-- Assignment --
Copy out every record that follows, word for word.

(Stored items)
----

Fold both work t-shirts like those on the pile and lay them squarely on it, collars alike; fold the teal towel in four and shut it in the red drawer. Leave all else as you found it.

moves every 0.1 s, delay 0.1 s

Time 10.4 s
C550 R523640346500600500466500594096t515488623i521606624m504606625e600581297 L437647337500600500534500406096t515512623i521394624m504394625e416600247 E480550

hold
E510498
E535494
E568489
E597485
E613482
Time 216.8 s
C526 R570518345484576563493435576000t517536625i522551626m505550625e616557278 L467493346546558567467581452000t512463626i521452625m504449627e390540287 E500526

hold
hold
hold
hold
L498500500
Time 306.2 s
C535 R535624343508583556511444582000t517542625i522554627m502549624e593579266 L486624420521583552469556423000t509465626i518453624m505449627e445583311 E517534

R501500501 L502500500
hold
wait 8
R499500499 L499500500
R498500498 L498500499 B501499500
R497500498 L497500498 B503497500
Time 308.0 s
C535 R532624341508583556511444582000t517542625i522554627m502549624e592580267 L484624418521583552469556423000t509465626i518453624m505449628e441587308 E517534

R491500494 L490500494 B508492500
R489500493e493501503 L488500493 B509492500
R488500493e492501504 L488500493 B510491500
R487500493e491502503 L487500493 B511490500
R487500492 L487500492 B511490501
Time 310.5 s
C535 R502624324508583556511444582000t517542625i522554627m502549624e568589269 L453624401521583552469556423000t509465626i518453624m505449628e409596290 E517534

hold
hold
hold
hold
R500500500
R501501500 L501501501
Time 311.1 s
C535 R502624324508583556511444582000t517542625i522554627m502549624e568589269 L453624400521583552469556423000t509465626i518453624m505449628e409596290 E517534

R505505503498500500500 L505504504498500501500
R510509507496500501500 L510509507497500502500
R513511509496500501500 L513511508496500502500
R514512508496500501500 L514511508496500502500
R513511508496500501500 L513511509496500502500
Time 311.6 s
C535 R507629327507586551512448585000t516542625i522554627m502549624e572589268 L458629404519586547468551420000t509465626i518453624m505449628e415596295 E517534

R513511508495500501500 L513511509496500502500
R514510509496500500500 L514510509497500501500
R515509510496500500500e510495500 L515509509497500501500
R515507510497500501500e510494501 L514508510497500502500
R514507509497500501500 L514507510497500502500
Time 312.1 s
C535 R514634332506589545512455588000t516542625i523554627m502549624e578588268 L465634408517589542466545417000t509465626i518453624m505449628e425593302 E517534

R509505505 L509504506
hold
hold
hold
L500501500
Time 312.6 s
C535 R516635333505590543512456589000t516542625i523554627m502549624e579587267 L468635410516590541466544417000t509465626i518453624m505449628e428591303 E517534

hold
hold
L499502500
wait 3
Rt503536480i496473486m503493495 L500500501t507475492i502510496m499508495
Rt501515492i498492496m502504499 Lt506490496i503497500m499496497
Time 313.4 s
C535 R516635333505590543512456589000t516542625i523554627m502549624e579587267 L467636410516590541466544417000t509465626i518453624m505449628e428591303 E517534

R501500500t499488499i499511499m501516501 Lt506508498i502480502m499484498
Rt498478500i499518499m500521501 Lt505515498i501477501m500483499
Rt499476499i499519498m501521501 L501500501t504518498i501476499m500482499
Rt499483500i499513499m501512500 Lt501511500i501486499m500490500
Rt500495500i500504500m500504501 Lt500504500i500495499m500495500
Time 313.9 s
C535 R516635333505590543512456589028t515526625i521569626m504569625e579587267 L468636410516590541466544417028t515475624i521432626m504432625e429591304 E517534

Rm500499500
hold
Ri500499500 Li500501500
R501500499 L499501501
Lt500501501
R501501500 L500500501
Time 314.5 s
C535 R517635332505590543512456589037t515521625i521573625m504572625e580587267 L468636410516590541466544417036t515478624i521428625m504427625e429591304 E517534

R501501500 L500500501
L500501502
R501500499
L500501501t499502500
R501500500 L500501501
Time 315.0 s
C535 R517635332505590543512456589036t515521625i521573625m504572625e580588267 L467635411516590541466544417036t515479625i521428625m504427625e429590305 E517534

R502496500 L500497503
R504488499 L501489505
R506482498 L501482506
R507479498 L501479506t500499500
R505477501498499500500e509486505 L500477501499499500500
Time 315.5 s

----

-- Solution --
Fold both work t-shirts like those on the pile and lay them squarely on it, collars alike; fold the teal towel in four and shut it in the red drawer. Leave all else as you found it.

moves every 0.1 s, delay 0.1 s

Time 10.4 s
C550 R523640346500600500466500594096t515488623i521606624m504606625e600581297 L437647337500600500534500406096t515512623i521394624m504394625e416600247 E480550

hold
E510498
E535494
E568489
E597485
E613482
Time 216.8 s
C526 R570518345484576563493435576000t517536625i522551626m505550625e616557278 L467493346546558567467581452000t512463626i521452625m504449627e390540287 E500526

hold
hold
hold
hold
L498500500
Time 306.2 s
C535 R535624343508583556511444582000t517542625i522554627m502549624e593579266 L486624420521583552469556423000t509465626i518453624m505449627e445583311 E517534

R501500501 L502500500
hold
wait 8
R499500499 L499500500
R498500498 L498500499 B501499500
R497500498 L497500498 B503497500
Time 308.0 s
C535 R532624341508583556511444582000t517542625i522554627m502549624e592580267 L484624418521583552469556423000t509465626i518453624m505449628e441587308 E517534

R491500494 L490500494 B508492500
R489500493e493501503 L488500493 B509492500
R488500493e492501504 L488500493 B510491500
R487500493e491502503 L487500493 B511490500
R487500492 L487500492 B511490501
Time 310.5 s
C535 R502624324508583556511444582000t517542625i522554627m502549624e568589269 L453624401521583552469556423000t509465626i518453624m505449628e409596290 E517534

hold
hold
hold
hold
R500500500
R501501500 L501501501
Time 311.1 s
C535 R502624324508583556511444582000t517542625i522554627m502549624e568589269 L453624400521583552469556423000t509465626i518453624m505449628e409596290 E517534

R505505503498500500500 L505504504498500501500
R510509507496500501500 L510509507497500502500
R513511509496500501500 L513511508496500502500
R514512508496500501500 L514511508496500502500
R513511508496500501500 L513511509496500502500
Time 311.6 s
C535 R507629327507586551512448585000t516542625i522554627m502549624e572589268 L458629404519586547468551420000t509465626i518453624m505449628e415596295 E517534

R513511508495500501500 L513511509496500502500
R514510509496500500500 L514510509497500501500
R515509510496500500500e510495500 L515509509497500501500
R515507510497500501500e510494501 L514508510497500502500
R514507509497500501500 L514507510497500502500
Time 312.1 s
C535 R514634332506589545512455588000t516542625i523554627m502549624e578588268 L465634408517589542466545417000t509465626i518453624m505449628e425593302 E517534

R509505505 L509504506
hold
hold
hold
L500501500
Time 312.6 s
C535 R516635333505590543512456589000t516542625i523554627m502549624e579587267 L468635410516590541466544417000t509465626i518453624m505449628e428591303 E517534

hold
hold
L499502500
wait 3
Rt503536480i496473486m503493495 L500500501t507475492i502510496m499508495
Rt501515492i498492496m502504499 Lt506490496i503497500m499496497
Time 313.4 s
C535 R516635333505590543512456589000t516542625i523554627m502549624e579587267 L467636410516590541466544417000t509465626i518453624m505449628e428591303 E517534

R501500500t499488499i499511499m501516501 Lt506508498i502480502m499484498
Rt498478500i499518499m500521501 Lt505515498i501477501m500483499
Rt499476499i499519498m501521501 L501500501t504518498i501476499m500482499
Rt499483500i499513499m501512500 Lt501511500i501486499m500490500
Rt500495500i500504500m500504501 Lt500504500i500495499m500495500
Time 313.9 s
C535 R516635333505590543512456589028t515526625i521569626m504569625e579587267 L468636410516590541466544417028t515475624i521432626m504432625e429591304 E517534

Rm500499500
hold
Ri500499500 Li500501500
R501500499 L499501501
Lt500501501
R501501500 L500500501
Time 314.5 s
C535 R517635332505590543512456589037t515521625i521573625m504572625e580587267 L468636410516590541466544417036t515478624i521428625m504427625e429591304 E517534

R501501500 L500500501
L500501502
R501500499
L500501501t499502500
R501500500 L500501501
Time 315.0 s
C535 R517635332505590543512456589036t515521625i521573625m504572625e580588267 L467635411516590541466544417036t515479625i521428625m504427625e429590305 E517534

R502496500 L500497503
R504488499 L501489505
R506482498 L501482506
R507479498 L501479506t500499500
R505477501498499500500e509486505 L500477501499499500500
Time 315.5 s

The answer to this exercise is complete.